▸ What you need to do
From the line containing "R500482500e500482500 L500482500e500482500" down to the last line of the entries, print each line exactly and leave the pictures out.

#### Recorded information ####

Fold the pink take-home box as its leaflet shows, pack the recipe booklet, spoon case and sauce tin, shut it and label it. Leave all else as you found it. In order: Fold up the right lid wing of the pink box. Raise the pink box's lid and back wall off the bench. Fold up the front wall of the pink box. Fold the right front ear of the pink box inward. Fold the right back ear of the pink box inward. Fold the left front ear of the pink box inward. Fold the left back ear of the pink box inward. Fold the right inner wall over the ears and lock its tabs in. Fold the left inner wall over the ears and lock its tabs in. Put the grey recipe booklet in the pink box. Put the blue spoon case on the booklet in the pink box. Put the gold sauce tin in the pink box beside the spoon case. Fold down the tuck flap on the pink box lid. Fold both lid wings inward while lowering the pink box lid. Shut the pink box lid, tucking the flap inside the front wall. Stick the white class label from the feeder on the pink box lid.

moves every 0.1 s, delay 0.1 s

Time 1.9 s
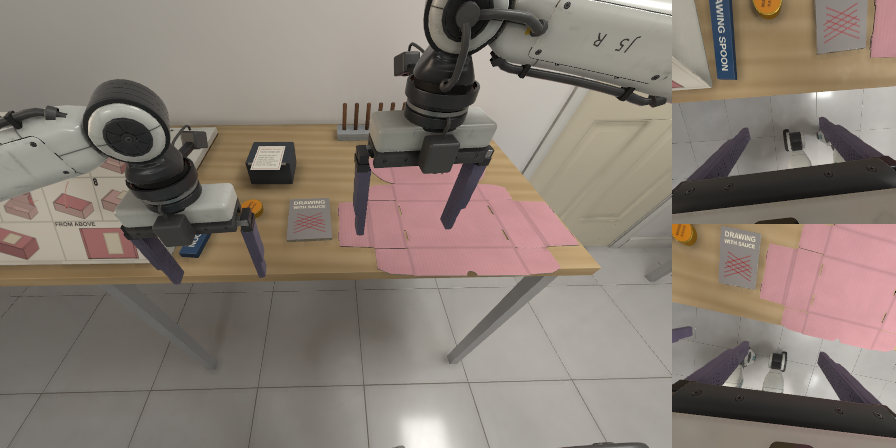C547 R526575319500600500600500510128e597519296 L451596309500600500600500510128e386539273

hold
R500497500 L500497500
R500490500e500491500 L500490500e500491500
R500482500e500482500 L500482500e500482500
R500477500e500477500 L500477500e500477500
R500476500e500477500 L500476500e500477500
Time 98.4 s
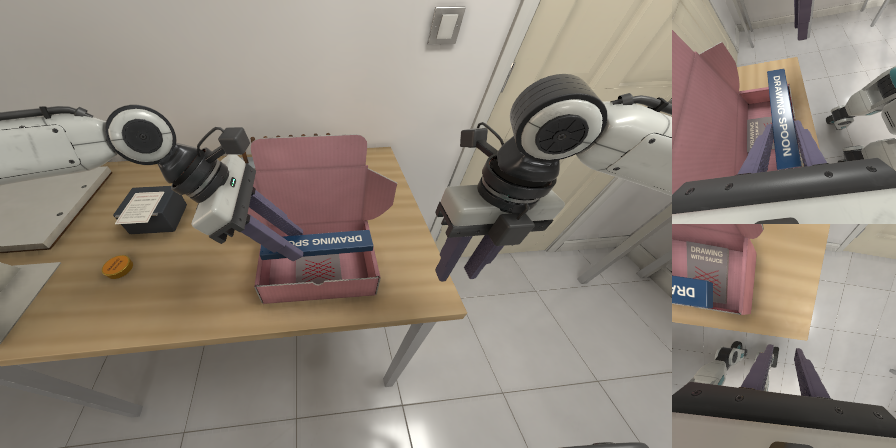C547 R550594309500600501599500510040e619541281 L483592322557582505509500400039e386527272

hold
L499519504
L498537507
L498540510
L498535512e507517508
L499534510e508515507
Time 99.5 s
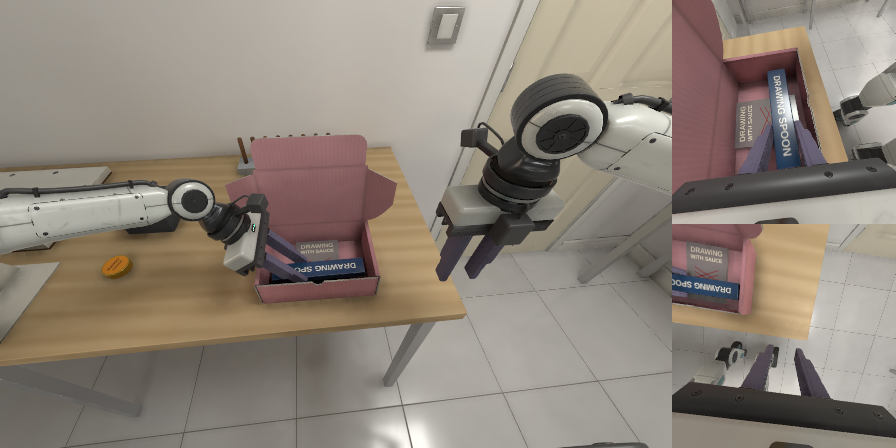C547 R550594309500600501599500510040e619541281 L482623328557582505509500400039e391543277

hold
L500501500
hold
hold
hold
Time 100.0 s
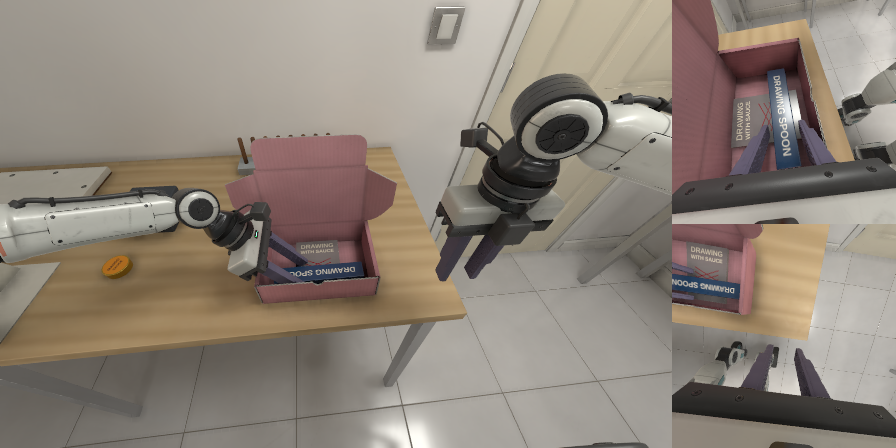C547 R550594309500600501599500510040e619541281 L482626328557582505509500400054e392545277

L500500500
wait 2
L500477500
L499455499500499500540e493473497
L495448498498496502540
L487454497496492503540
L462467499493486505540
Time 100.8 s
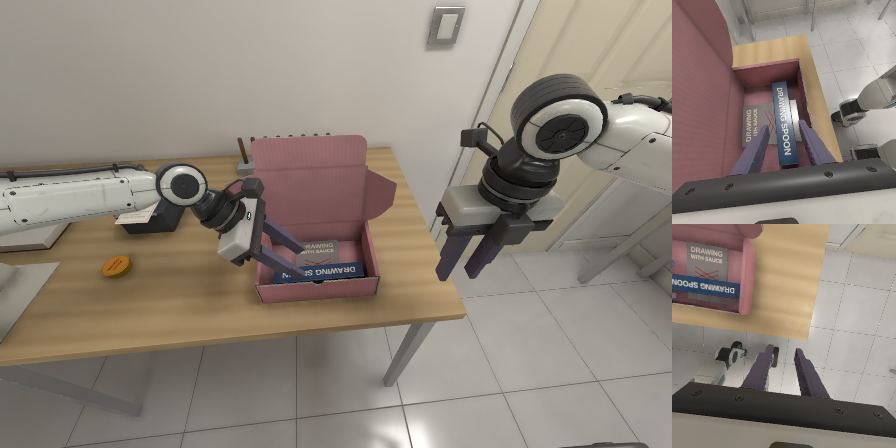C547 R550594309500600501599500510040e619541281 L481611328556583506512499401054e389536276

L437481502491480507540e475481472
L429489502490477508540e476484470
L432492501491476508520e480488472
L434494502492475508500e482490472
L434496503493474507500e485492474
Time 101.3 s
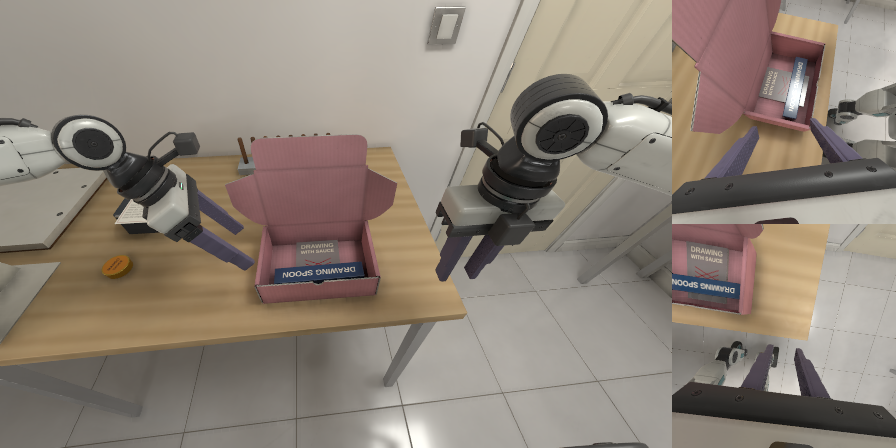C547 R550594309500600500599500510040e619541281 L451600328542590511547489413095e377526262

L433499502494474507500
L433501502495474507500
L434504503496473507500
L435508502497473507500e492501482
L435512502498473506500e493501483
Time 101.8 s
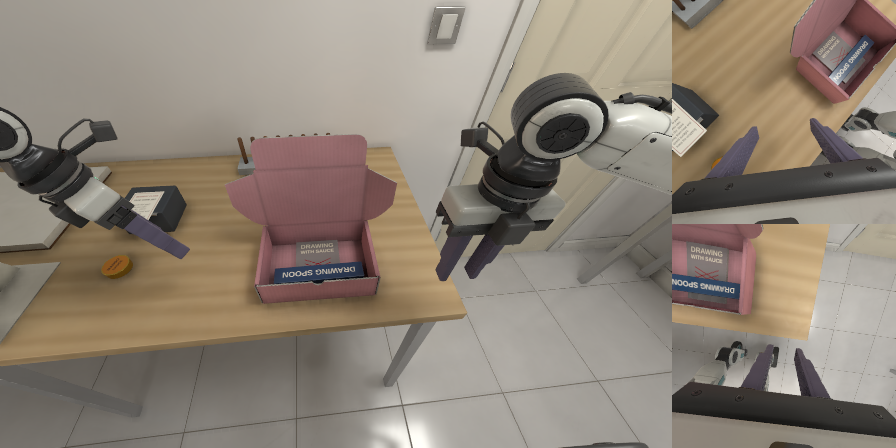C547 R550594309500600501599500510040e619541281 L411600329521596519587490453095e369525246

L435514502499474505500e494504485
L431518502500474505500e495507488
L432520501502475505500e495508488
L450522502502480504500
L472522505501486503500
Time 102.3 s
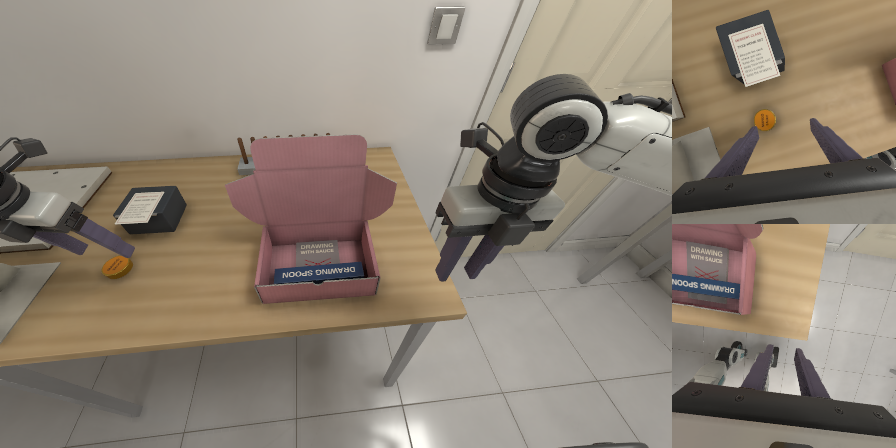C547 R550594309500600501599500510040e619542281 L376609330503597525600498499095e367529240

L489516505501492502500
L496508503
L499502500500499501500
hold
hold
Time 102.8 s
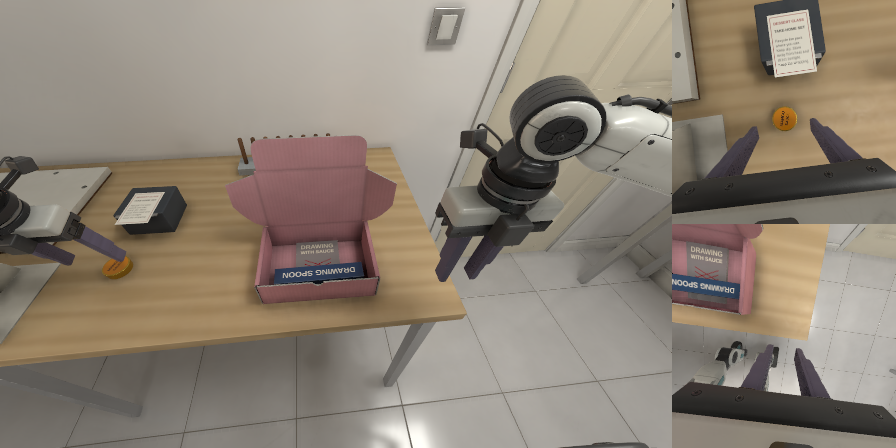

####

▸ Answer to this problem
R500482500e500482500 L500482500e500482500
R500477500e500477500 L500477500e500477500
R500476500e500477500 L500476500e500477500
Time 98.4 s
C547 R550594309500600501599500510040e619541281 L483592322557582505509500400039e386527272

hold
L499519504
L498537507
L498540510
L498535512e507517508
L499534510e508515507
Time 99.5 s
C547 R550594309500600501599500510040e619541281 L482623328557582505509500400039e391543277

hold
L500501500
hold
hold
hold
Time 100.0 s
C547 R550594309500600501599500510040e619541281 L482626328557582505509500400054e392545277

L500500500
wait 2
L500477500
L499455499500499500540e493473497
L495448498498496502540
L487454497496492503540
L462467499493486505540
Time 100.8 s
C547 R550594309500600501599500510040e619541281 L481611328556583506512499401054e389536276

L437481502491480507540e475481472
L429489502490477508540e476484470
L432492501491476508520e480488472
L434494502492475508500e482490472
L434496503493474507500e485492474
Time 101.3 s
C547 R550594309500600500599500510040e619541281 L451600328542590511547489413095e377526262

L433499502494474507500
L433501502495474507500
L434504503496473507500
L435508502497473507500e492501482
L435512502498473506500e493501483
Time 101.8 s
C547 R550594309500600501599500510040e619541281 L411600329521596519587490453095e369525246

L435514502499474505500e494504485
L431518502500474505500e495507488
L432520501502475505500e495508488
L450522502502480504500
L472522505501486503500
Time 102.3 s
C547 R550594309500600501599500510040e619542281 L376609330503597525600498499095e367529240

L489516505501492502500
L496508503
L499502500500499501500
hold
hold
Time 102.8 s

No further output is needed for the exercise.